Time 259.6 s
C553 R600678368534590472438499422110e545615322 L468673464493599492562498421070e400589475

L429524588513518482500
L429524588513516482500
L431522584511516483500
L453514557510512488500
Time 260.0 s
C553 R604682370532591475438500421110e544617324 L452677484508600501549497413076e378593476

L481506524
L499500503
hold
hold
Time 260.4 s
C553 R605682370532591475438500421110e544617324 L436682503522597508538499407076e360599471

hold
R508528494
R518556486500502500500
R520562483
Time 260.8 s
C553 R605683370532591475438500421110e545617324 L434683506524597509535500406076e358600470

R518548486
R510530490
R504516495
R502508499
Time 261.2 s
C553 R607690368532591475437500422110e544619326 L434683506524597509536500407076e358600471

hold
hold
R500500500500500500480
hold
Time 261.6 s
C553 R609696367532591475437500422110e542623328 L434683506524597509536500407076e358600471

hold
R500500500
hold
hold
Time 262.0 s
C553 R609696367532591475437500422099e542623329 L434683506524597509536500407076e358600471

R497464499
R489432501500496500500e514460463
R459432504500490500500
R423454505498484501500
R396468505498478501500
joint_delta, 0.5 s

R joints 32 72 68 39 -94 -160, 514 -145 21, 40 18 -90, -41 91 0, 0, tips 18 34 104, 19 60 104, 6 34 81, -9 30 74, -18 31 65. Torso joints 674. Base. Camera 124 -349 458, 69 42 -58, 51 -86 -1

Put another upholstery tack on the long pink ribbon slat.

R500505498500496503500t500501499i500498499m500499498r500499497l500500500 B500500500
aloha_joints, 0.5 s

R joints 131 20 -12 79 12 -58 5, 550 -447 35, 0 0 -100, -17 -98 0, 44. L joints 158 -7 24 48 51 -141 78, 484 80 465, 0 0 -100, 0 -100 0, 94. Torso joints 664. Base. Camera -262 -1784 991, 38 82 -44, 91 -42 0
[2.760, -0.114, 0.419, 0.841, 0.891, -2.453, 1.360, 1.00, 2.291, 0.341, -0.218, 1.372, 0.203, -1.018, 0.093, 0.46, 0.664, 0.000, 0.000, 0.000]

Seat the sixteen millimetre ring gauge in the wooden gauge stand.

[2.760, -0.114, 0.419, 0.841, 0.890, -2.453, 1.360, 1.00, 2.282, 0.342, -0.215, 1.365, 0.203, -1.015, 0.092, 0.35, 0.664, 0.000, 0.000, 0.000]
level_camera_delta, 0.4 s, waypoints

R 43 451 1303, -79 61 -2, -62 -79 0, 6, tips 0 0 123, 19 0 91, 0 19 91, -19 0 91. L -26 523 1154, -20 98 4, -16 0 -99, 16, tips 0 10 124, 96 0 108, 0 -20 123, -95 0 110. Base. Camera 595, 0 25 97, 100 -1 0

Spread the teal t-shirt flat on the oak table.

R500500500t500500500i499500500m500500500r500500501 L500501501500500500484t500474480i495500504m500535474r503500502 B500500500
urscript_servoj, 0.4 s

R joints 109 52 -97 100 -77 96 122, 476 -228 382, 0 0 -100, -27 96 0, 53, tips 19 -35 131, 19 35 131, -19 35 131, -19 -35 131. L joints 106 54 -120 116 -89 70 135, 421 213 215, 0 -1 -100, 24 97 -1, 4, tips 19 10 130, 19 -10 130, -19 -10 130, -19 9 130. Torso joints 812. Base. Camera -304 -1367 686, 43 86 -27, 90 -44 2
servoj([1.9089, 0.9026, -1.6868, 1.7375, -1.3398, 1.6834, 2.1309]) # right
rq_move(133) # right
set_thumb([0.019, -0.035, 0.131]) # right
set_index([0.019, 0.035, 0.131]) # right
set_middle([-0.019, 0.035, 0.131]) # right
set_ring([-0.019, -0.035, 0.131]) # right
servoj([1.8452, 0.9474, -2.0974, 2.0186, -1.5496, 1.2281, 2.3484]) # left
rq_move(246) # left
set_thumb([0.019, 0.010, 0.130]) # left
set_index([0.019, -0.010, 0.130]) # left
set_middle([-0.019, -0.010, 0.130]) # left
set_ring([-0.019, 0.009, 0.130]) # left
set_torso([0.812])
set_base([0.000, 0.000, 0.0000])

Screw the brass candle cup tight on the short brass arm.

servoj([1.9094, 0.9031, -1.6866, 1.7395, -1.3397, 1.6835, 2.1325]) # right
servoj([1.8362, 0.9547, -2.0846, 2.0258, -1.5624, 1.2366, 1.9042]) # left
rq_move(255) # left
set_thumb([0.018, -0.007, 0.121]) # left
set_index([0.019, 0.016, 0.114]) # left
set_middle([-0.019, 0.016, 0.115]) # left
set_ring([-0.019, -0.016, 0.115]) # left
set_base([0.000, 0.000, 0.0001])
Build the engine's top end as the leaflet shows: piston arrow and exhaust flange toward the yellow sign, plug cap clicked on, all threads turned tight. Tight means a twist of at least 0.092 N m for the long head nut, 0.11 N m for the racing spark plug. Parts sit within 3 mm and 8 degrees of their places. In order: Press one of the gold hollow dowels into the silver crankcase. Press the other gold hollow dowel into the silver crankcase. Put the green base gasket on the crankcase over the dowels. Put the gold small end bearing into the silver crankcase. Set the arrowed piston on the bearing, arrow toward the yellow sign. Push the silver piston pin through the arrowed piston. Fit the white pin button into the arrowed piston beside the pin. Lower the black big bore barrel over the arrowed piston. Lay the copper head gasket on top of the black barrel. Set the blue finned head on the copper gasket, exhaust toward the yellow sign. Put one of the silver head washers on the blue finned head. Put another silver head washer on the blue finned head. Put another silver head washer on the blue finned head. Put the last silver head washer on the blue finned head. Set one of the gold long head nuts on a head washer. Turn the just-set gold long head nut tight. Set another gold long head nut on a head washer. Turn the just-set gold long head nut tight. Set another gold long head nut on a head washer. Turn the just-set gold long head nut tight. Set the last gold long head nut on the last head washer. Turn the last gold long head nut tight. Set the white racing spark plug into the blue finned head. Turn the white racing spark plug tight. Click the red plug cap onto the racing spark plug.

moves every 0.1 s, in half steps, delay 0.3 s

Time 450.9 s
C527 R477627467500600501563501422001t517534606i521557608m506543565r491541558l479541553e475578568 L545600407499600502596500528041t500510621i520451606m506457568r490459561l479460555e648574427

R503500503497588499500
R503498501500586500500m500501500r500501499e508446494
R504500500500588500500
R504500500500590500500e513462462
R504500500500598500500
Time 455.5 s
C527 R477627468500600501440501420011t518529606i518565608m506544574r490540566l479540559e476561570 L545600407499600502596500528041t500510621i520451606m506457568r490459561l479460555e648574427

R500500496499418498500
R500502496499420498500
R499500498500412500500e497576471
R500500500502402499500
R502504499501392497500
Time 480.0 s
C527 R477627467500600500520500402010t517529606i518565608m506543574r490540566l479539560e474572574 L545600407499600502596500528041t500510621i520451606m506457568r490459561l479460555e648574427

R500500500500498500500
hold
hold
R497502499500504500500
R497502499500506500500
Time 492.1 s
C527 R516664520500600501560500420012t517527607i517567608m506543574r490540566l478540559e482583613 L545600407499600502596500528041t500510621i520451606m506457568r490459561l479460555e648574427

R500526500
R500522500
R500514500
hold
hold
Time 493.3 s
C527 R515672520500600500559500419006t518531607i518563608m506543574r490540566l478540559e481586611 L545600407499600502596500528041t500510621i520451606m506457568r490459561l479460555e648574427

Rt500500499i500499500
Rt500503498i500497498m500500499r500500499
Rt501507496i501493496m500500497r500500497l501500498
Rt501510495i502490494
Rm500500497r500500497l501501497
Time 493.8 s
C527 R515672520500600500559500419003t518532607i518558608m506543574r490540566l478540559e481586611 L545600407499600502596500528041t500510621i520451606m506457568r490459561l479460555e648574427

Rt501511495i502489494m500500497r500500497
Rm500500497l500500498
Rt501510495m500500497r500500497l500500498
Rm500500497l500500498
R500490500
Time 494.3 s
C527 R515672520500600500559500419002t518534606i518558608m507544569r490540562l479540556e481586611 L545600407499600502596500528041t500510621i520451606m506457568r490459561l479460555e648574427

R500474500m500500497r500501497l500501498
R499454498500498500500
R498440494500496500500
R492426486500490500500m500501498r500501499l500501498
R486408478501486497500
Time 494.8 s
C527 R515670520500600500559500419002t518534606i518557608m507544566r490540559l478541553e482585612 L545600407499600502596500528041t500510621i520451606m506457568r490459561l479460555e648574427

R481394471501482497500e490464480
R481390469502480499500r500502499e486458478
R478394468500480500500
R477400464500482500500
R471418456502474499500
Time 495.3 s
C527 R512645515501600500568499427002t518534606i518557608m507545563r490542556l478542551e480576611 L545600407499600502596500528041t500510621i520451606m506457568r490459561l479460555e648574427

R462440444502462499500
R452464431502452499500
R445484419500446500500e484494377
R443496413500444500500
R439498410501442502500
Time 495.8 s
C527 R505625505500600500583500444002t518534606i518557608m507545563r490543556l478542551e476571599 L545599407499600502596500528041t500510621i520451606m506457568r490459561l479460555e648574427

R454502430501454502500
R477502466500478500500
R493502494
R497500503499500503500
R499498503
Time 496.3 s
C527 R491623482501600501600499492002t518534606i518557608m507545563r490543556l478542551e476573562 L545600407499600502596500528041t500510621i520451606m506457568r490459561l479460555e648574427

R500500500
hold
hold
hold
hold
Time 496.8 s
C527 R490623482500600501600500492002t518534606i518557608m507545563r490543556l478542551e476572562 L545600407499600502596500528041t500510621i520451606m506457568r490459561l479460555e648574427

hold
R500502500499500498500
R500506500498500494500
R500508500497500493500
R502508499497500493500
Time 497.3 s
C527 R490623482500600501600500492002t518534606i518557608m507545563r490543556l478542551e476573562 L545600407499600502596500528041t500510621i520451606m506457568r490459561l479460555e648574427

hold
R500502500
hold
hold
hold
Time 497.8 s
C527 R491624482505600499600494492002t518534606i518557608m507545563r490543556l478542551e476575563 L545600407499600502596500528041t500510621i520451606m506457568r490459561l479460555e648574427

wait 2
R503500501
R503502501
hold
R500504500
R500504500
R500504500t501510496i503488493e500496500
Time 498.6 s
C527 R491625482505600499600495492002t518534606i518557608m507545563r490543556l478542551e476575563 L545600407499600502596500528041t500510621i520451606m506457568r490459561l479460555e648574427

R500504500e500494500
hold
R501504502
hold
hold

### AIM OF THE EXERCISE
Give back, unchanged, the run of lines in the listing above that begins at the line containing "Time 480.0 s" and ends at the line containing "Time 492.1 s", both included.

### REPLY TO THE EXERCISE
Time 480.0 s
C527 R477627467500600500520500402010t517529606i518565608m506543574r490540566l479539560e474572574 L545600407499600502596500528041t500510621i520451606m506457568r490459561l479460555e648574427

R500500500500498500500
hold
hold
R497502499500504500500
R497502499500506500500
Time 492.1 s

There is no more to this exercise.